Privacy Leakage in Multi-relational Databases via Pattern based Semi-supervised Learning
Date of Submission:
June 1, 2004
In multi-relational databases, a view, which is a context- and content-dependent subset of one or more tables (or other views), is often used to preserve privacy by hiding sensitive information. However, recent developments in data mining present a new challenge for database security even when traditional database security techniques, such as data access control via a view, are employed. This paper presents a data mining framework using semi-supervised learning that demonstrates the potential for privacy leakage in multi-relational databases. Many different types of semi-supervised learning techniques, such as K-nearest neighbor (KNN) methods, can be used to demonstrate privacy leakage. However, we also introduce a new approach to semi-supervised learning, hyperclique pattern based semi-supervised learning (HPSL), which differs from traditional semi-supervised learning approaches in that it considers the similarity among groups of objects instead of only pairs of objects.
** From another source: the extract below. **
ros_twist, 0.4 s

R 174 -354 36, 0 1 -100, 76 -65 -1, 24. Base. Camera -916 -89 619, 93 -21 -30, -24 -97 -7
Our experimental results show that both the KNN and HPSL methods have the ability to compromise database security, although HPSL is better at this privacy violation (has higher accuracy) than KNN methods. Finally, we provide a principle for avoiding privacy leakage in multi-relational databases via semi-supervised learning and illustrate this principle with a simple preventive technique whose effectiveness is demonstrated by experiments.